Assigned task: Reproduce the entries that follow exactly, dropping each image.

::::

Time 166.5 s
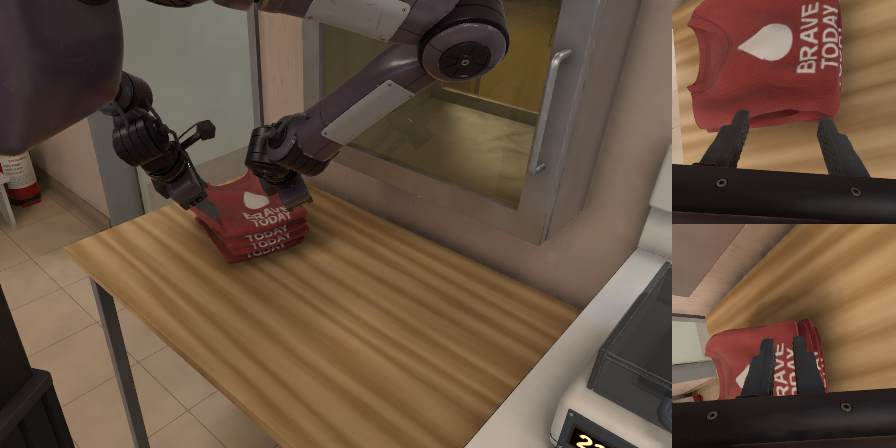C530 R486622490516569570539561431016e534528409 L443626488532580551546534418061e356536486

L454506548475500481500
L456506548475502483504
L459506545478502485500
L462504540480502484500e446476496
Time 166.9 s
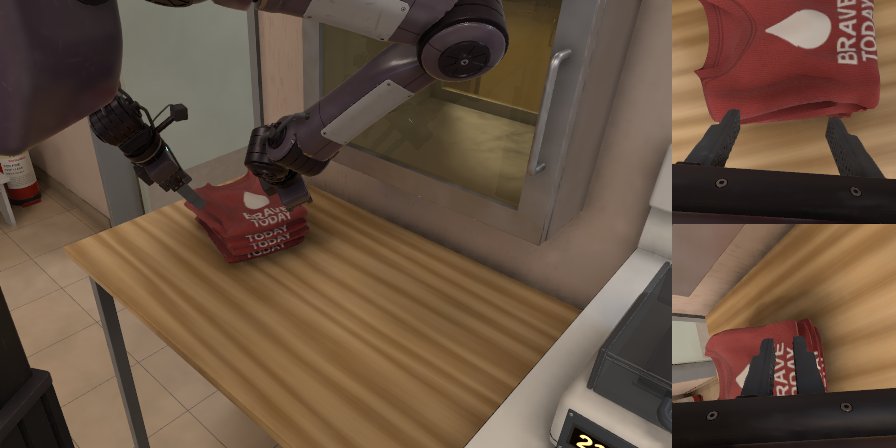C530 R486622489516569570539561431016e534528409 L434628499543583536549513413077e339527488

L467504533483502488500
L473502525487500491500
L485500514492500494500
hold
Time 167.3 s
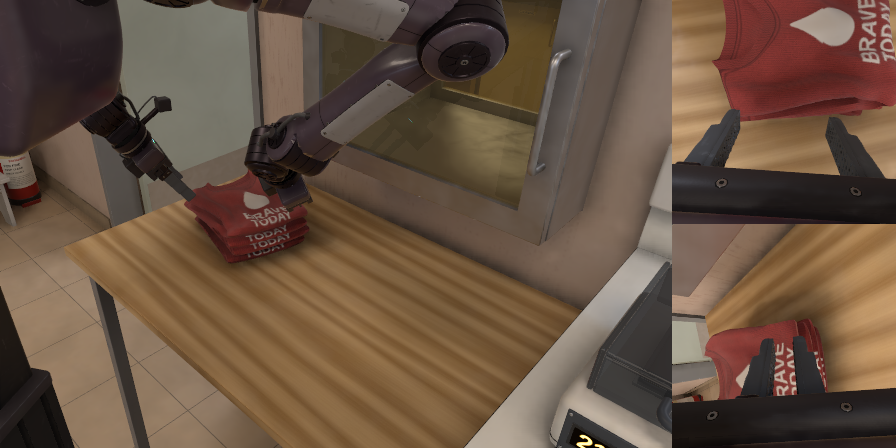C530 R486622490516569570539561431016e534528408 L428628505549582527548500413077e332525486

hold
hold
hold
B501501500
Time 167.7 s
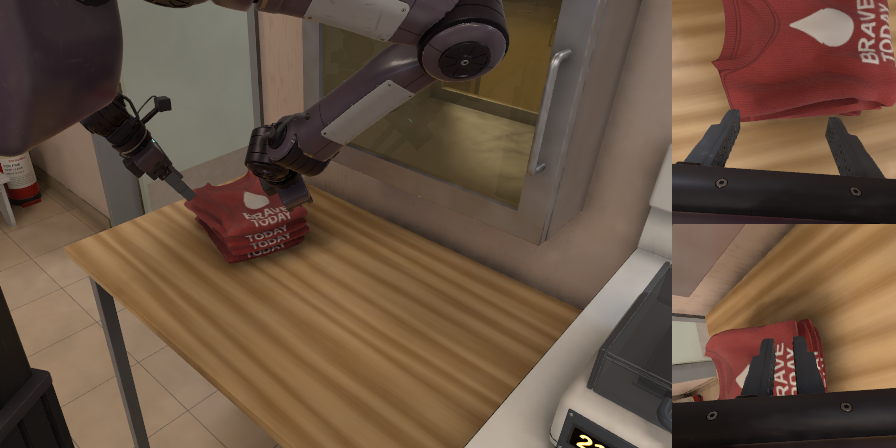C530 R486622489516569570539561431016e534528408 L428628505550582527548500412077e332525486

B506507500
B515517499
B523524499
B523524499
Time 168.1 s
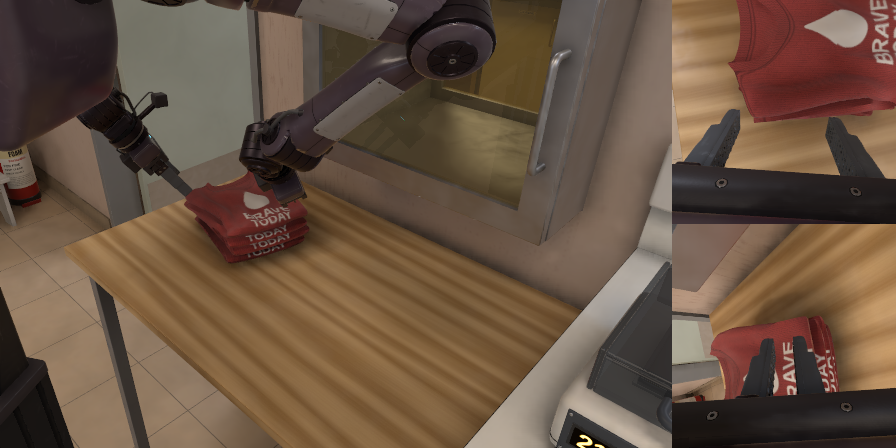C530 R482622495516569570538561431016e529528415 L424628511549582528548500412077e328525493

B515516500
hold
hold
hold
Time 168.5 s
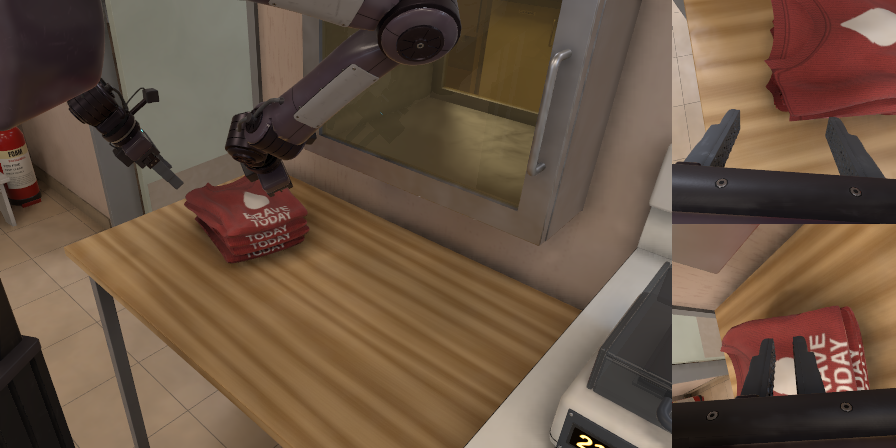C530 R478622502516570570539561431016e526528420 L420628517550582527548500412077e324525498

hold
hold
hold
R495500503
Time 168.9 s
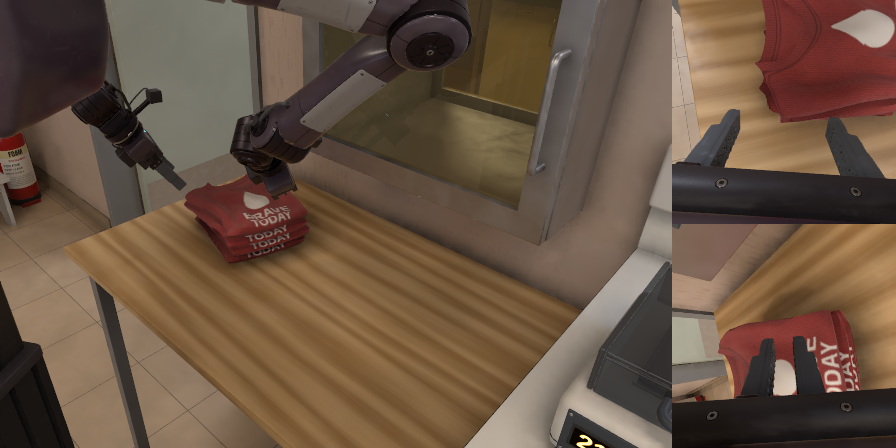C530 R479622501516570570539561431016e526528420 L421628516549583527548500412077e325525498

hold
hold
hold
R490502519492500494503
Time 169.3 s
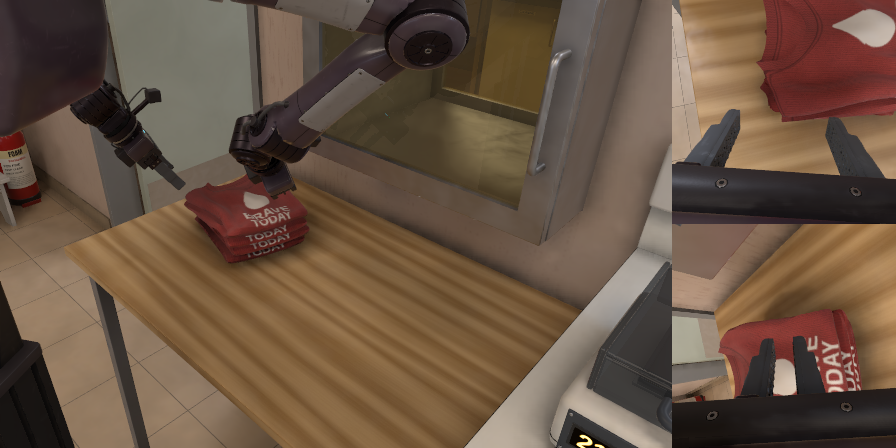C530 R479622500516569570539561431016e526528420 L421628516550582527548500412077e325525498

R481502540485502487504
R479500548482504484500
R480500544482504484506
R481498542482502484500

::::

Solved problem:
Time 166.5 s
C530 R486622490516569570539561431016e534528409 L443626488532580551546534418061e356536486

L454506548475500481500
L456506548475502483504
L459506545478502485500
L462504540480502484500e446476496
Time 166.9 s
C530 R486622489516569570539561431016e534528409 L434628499543583536549513413077e339527488

L467504533483502488500
L473502525487500491500
L485500514492500494500
hold
Time 167.3 s
C530 R486622490516569570539561431016e534528408 L428628505549582527548500413077e332525486

hold
hold
hold
B501501500
Time 167.7 s
C530 R486622489516569570539561431016e534528408 L428628505550582527548500412077e332525486

B506507500
B515517499
B523524499
B523524499
Time 168.1 s
C530 R482622495516569570538561431016e529528415 L424628511549582528548500412077e328525493

B515516500
hold
hold
hold
Time 168.5 s
C530 R478622502516570570539561431016e526528420 L420628517550582527548500412077e324525498

hold
hold
hold
R495500503
Time 168.9 s
C530 R479622501516570570539561431016e526528420 L421628516549583527548500412077e325525498

hold
hold
hold
R490502519492500494503
Time 169.3 s
C530 R479622500516569570539561431016e526528420 L421628516550582527548500412077e325525498

R481502540485502487504
R479500548482504484500
R480500544482504484506
R481498542482502484500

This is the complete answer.